Please use this identifier to cite or link to this item: https://www.um.edu.mt/library/oar/handle/123456789/80625
Title: Detecting gender bias and cross-cultural differences from text
Authors: Lagaa, Muhanned B. (2021)
Keywords: English language -- Data processing
Arabic language -- Data processing
Discrimination in language
Language and culture
Machine learning
Issue Date: 2021
Citation: Lagaa, M.B. (2021). Detecting gender bias and cross-cultural differences from text (Bachelor's dissertation).

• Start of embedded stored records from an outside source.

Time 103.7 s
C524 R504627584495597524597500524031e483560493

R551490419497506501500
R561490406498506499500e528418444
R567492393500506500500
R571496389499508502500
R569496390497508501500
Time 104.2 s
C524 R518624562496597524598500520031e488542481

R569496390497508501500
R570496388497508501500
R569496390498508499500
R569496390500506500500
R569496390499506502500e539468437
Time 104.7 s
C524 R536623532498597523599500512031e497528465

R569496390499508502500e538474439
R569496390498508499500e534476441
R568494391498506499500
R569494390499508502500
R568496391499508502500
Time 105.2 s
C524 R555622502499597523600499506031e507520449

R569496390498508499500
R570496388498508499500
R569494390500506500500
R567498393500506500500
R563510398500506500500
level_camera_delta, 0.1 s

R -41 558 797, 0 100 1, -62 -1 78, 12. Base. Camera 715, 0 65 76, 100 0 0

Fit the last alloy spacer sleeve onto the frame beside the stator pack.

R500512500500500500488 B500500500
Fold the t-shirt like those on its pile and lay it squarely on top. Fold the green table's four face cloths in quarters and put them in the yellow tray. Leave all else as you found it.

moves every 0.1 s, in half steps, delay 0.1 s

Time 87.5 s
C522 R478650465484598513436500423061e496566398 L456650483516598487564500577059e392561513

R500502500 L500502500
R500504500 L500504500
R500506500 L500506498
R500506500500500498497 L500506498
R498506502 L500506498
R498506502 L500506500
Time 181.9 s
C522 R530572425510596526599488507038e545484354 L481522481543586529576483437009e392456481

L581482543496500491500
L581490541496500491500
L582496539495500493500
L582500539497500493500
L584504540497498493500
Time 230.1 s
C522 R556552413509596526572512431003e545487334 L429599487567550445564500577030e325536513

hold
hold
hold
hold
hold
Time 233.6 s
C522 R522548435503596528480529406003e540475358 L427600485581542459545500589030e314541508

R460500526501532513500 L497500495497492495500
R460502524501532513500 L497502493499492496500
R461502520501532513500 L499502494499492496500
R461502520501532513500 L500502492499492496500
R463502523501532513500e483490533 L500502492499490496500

Abstract: This study is centered on detecting cultural differences and gender bias in text. By building a word embedding model that is trained over a text of corpora in two different languages which are Arabic and English. These models will then be tested to obtain results from all the corpora used. Three different corpora will be used in each model which are News, Wikipedia and Twitter corpus. There are two sets of words that will be checked. The first set is the emotion words such as honorable and fear. And profession words such as nurse and teacher. A survey will be conducted for gender_bias which aims to look at the cultural difference as the participants are two groups, one of English speakers and of the Arabic speakers. So the results of the models can be compared to the results of the survey. The study presents interesting results and shows the task of detecting gender_bias automatically in text. It is still based on a relatively limited sample of corpora, such that these results can be improved if they were trained and tested in a large corpora. However, the results still showed gender_bias, cultural differences and the importance of the corpus used as the type of the corpus can be biased.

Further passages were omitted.